– Человечество надо мерить другими мерками. Уитмен сравнил нас с животными, и сравнение оказалось не в нашу пользу. Животные не жалуются на то, что они животные. Я понимаю его. Сколько долгих часов я провел, наблюдая, как носятся в воздухе ласточки, как они прыгают и купаются в пыли. Люблю ласточек, хотя мозг у них не так развит, как у обезьян. Мне очень нравятся орангутанги. Хорошо иметь у себя в квартире забавного друга – орангутанга, хотя он не способен думать, как Гумбольдт. Но почему мы считаем, что человек – венец творения? Вот в чем вопрос. Я же полагаю, что мы занимаем лишь одну ступень в поступательном движении Вселенной, что есть другие, более высокие ступени, и на них стоят гораздо более развитые по сравнению с нами существа. Господствующие представления отрицают это. Нас мучит какое-то удушье. Это мы задыхаемся от узости наших понятий. Согласно господствующим представлениям, существование души недоказуемо, но люди живут и верят, что у них есть души. Люди ведут себя так, словно прибыли из другой жизни, из какого-то неведомого места, и у них побуждения и желания, необъяснимые с точки зрения так называемого здравого смысла. Для обиходного сознания жизнь – это увлекательное спортивное зрелище. Оно захватывает тебя целиком, если не становится скучным. Призрак бродит по планете, призрак уныния и скуки, и нарушает зрелищность истории.
Кэтлин повторила, что от лошадника Тиглера не слышала таких интересных вещей. Выразила надежду, что я все-таки поеду в Альмерию, это хороший город, а в фильме мне подойдет роль алебардщика.
– Я и сам хотел бы убраться из пансиона. Очень уж досаждают постояльцы. Но пока я все-таки останусь в Мадриде, чтобы внимательнее следить за делами со сценариями и с Текстером. Не исключено, что снова слетаю ненадолго в Париж. У меня там два адвоката, а это двойная головная боль.
– Не очень ты жалуешь адвокатов.
– Как тебе сказать… Я преклоняюсь перед Линкольном, а ведь он был адвокатом. Впрочем, от Линкольна ничего не осталось – разве что имя на автомобильных номерах в Иллинойсе.
Необходимость поездки в Париж скоро отпала. Из Нью-Йорка пришло письмо от Стюарта.

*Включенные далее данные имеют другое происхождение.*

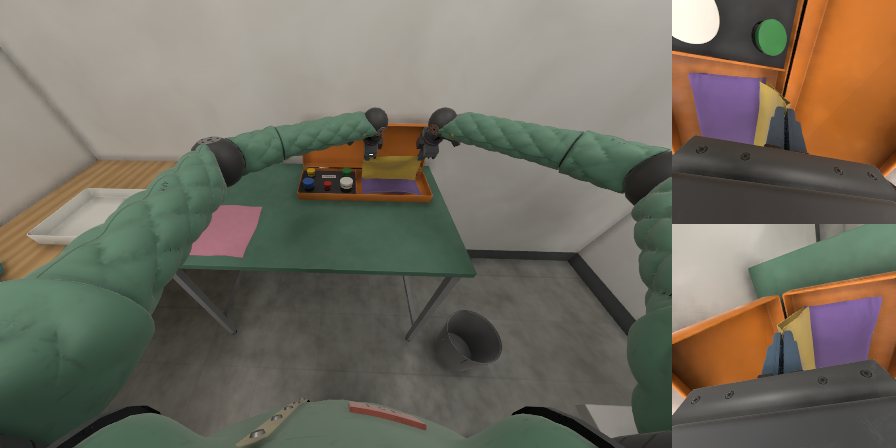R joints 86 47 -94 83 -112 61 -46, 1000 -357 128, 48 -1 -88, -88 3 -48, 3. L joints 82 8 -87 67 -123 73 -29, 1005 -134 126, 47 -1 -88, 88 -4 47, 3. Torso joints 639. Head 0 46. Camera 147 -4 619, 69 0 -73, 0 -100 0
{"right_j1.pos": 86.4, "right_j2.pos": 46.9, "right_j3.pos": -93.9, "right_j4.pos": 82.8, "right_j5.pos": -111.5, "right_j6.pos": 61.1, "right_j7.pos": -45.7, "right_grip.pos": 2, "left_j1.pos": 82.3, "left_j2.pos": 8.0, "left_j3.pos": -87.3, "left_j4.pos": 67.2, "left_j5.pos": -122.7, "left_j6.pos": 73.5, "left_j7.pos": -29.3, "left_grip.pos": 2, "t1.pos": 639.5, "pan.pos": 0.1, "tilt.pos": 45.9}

«Из вашего письма явствует, что вы совершенно не следите за газетами. Это верно, что находящийся в Аргентине Пьер Текстер был похищен неизвестными и увезен в неизвестном направлении. Ничего конкретнее я сказать не могу, равно как не могу сказать, находится ли он сейчас в руках бандитов. Но поскольку вы давний приятель Текстера, я обязан конфиденциально сообщить вам, что все происшедшее очень удивляет меня и временами я задаюсь вопросом: правда ли это? Заметьте, я не хочу сказать этим, что люди, схватившие Текстера прямо на улице, сочли его важной птицей. Нет никаких признаков того, что нападение было спланировано заранее, как это могло иметь место в случае с мисс Херст и сиамскими близнецами. Посылаю вам вырезку из «Нью-Йорк таймс», где на полосе, отданной письмам читателей и редакционным комментариям, опубликована заметка нашего друга Текстера. Высказывают предположение, что рукопись отправлена из какого-то тайника или темницы, где его держат. Как получилось, спрашиваю я вас, что Текстер имел возможность написать и переслать в «Таймс» материал о том, как его похитили? Вы, очевидно, обратите внимание на то, что он задался целью собрать средства для его выкупа. Мне говорили, что сердобольные граждане уже отправляют чеки в наше посольство в Буэнос-Айресе, надеясь, что Текстер воссоединится с семьей и обнимет всех своих девятерых детей. Похитители отнюдь не причинили Текстеру вреда, мало того, судя по всему, он неплохо проводит время. Пережитое, если я не ошибаюсь, даже отточило его стиль. Такой сенсации и саморекламе поистине нет цены. Ваша догадка о том, что он напал на золотоносную жилу, вероятно, имеет основания. Наш Текстер будет богат и знаменит – если не свернет себе шею».